La sussistenza di una problematica identica, determinata dalle
comuni nozioni di valore-fatto e di fatto-valore rende inevitabile,
nonostante la totale e radicale separazione tra nichilismo e
populismo, l'emergenza del problema del loro rapporto. Questo
ovviamente non può mai diventare per definizione una
coappartenenza, né può essere mai concorrenziale, né speculare,
perché entrambi si danno come totali ed unici già in partenza.

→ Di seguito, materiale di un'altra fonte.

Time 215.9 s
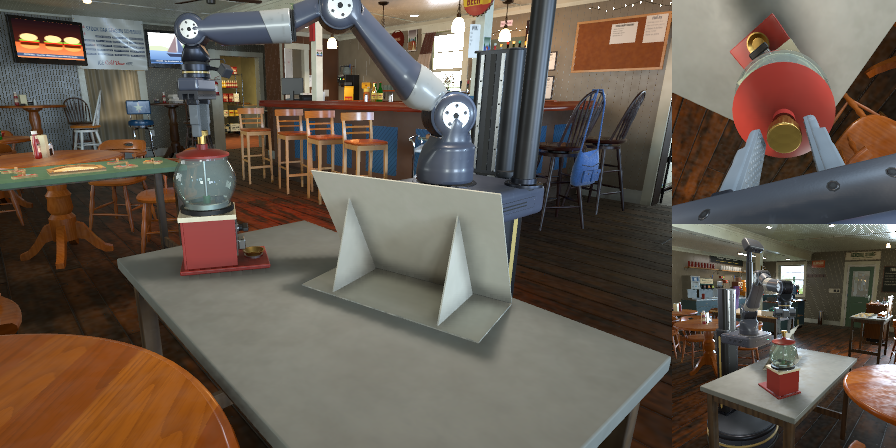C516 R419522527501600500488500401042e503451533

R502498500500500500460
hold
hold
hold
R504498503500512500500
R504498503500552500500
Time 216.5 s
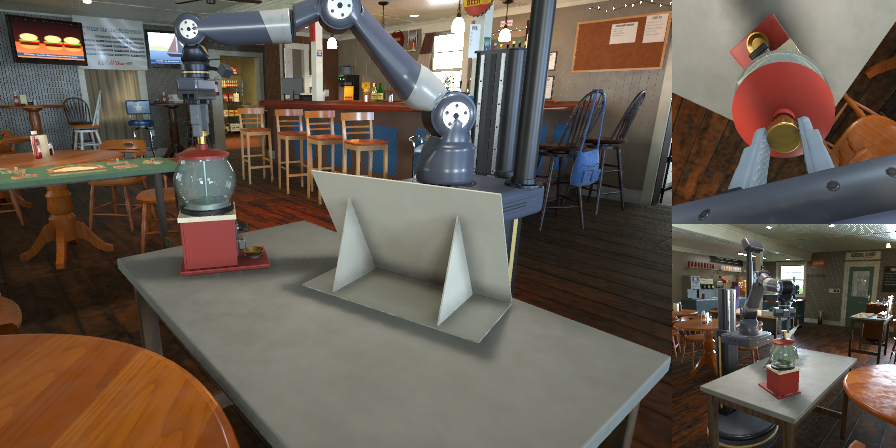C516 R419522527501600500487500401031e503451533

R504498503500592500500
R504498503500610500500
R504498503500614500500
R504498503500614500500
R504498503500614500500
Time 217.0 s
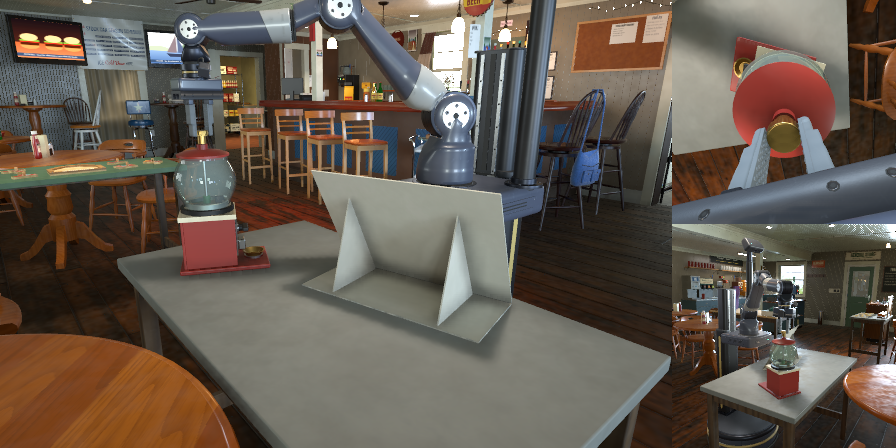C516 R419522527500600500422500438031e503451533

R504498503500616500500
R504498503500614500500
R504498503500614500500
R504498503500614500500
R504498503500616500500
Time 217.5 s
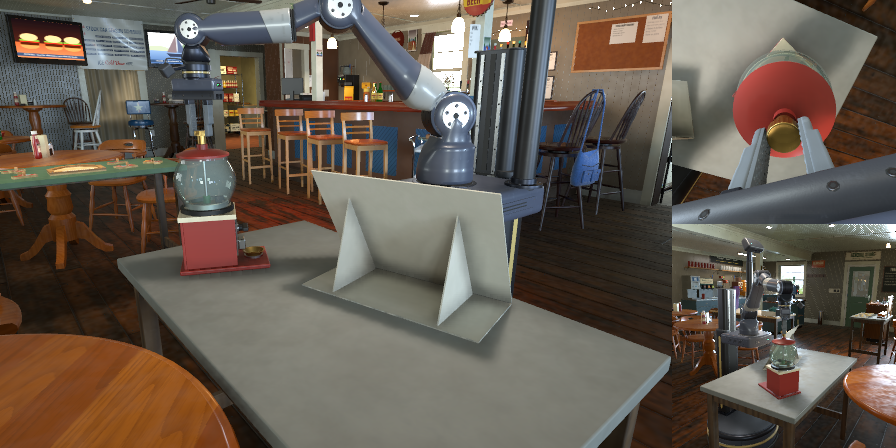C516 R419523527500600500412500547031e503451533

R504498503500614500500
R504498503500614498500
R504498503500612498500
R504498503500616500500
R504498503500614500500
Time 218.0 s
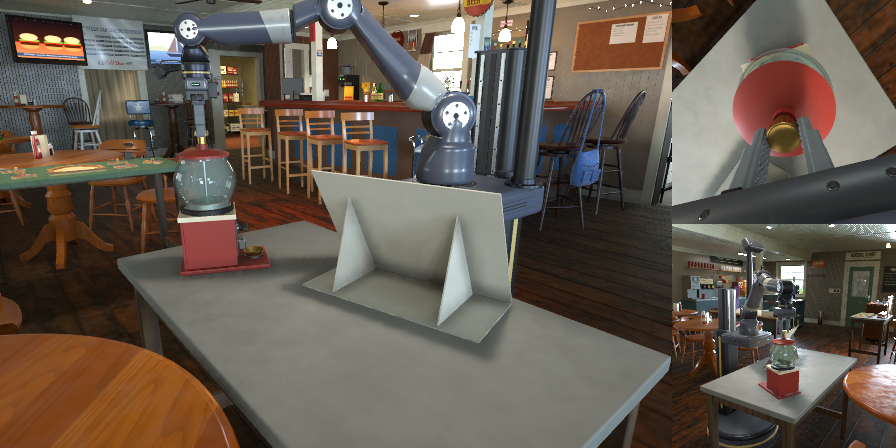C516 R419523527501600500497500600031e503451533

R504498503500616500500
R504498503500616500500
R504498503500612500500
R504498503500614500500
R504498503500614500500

Il
loro rapporto non potrà essere che di coestraneità e destituzione
reciproca. Nel loro compimento compiuto filosofia ed
organizzazione della cultura si rivelano dunque cosi lontane 1'
una dall'altra da non riuscire nemmeno a scontrarsi, ma solo a
disprezzarsi reciprocamente, ignorandosi o utilizzandosi
opportunisticamente. Il compimento nichilistico-populistico non
è però il raggiungimento di uno stato definitivamente immobile.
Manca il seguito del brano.